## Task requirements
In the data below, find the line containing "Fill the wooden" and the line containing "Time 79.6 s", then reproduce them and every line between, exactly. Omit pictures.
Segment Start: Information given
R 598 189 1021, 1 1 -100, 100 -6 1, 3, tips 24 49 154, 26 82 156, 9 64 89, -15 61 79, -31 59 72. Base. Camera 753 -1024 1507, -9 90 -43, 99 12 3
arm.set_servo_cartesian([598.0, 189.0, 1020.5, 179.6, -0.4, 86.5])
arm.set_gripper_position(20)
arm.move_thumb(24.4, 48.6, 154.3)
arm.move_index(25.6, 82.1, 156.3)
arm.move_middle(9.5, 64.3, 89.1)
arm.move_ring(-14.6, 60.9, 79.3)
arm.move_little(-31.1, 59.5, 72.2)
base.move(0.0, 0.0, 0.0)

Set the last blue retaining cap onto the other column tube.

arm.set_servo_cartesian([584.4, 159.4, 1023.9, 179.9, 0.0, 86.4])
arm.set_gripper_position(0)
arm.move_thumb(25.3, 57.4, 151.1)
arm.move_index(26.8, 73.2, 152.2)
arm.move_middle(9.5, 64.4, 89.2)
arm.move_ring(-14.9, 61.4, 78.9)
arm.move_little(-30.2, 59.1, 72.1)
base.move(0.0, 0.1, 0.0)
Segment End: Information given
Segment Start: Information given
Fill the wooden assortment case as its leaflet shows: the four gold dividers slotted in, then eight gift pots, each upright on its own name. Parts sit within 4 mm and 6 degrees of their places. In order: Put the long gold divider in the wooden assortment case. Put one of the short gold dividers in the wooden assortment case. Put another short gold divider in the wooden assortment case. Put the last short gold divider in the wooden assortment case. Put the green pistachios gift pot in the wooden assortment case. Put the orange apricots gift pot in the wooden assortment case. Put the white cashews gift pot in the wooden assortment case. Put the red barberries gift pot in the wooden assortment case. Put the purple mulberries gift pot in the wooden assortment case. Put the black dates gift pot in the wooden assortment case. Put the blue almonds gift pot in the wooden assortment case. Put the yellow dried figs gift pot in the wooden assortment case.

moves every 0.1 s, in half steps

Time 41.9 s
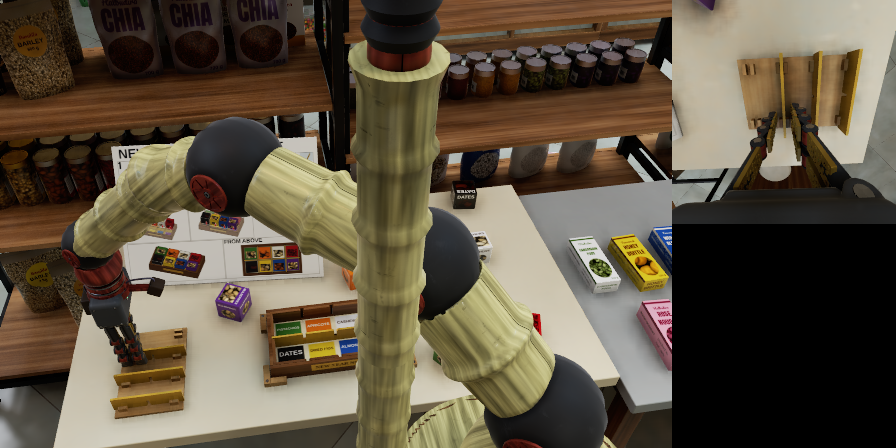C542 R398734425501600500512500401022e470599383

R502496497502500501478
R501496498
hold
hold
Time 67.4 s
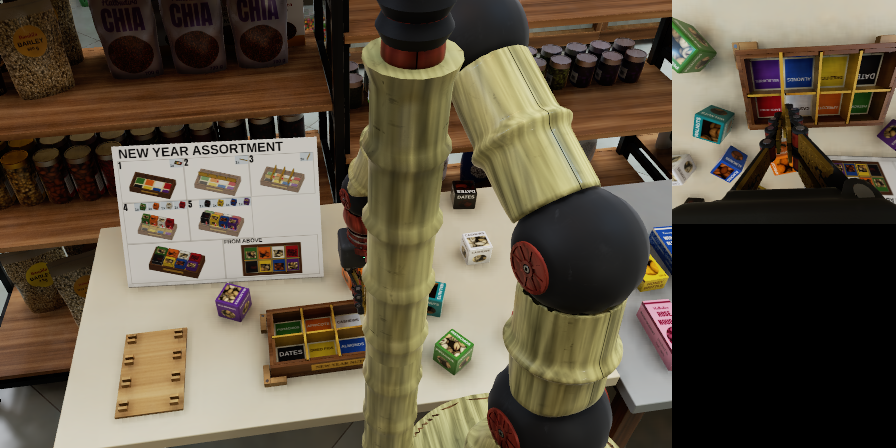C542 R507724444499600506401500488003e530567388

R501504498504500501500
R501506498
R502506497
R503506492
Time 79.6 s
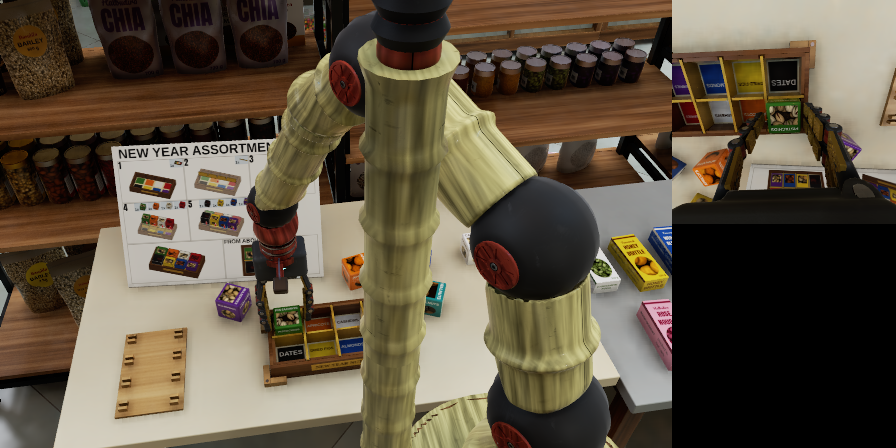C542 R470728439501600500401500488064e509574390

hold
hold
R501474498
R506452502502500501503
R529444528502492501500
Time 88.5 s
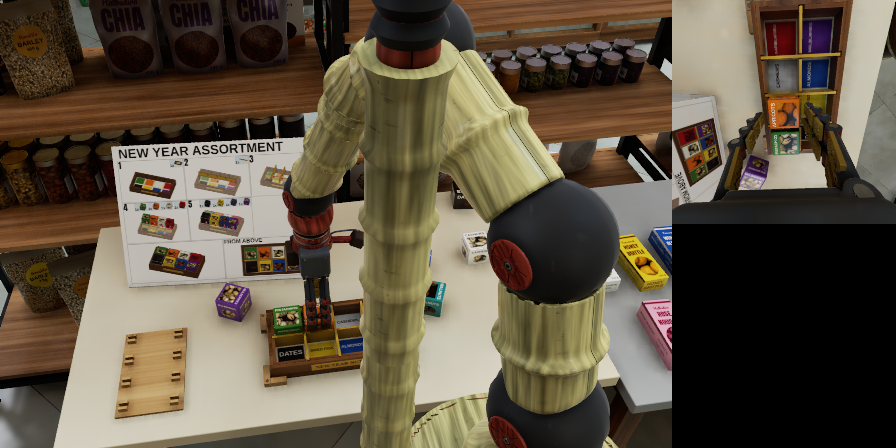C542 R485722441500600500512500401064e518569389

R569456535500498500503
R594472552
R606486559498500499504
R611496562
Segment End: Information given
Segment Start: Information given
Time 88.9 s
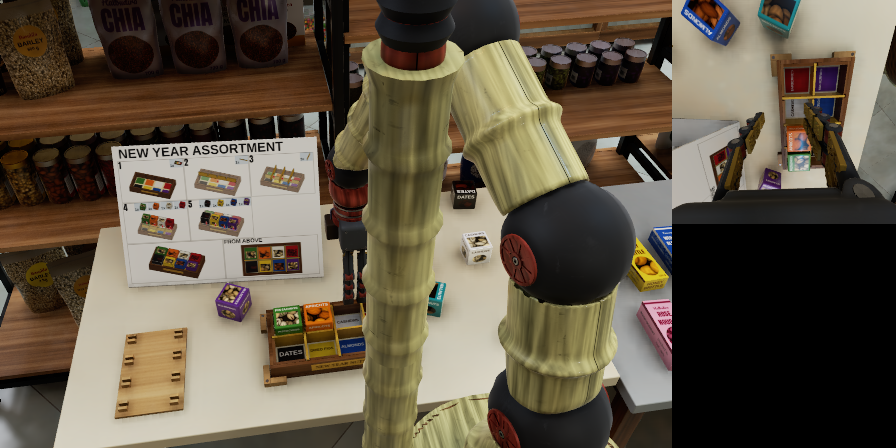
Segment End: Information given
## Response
Fill the wooden assortment case as its leaflet shows: the four gold dividers slotted in, then eight gift pots, each upright on its own name. Parts sit within 4 mm and 6 degrees of their places. In order: Put the long gold divider in the wooden assortment case. Put one of the short gold dividers in the wooden assortment case. Put another short gold divider in the wooden assortment case. Put the last short gold divider in the wooden assortment case. Put the green pistachios gift pot in the wooden assortment case. Put the orange apricots gift pot in the wooden assortment case. Put the white cashews gift pot in the wooden assortment case. Put the red barberries gift pot in the wooden assortment case. Put the purple mulberries gift pot in the wooden assortment case. Put the black dates gift pot in the wooden assortment case. Put the blue almonds gift pot in the wooden assortment case. Put the yellow dried figs gift pot in the wooden assortment case.

moves every 0.1 s, in half steps

Time 41.9 s
C542 R398734425501600500512500401022e470599383

R502496497502500501478
R501496498
hold
hold
Time 67.4 s
C542 R507724444499600506401500488003e530567388

R501504498504500501500
R501506498
R502506497
R503506492
Time 79.6 s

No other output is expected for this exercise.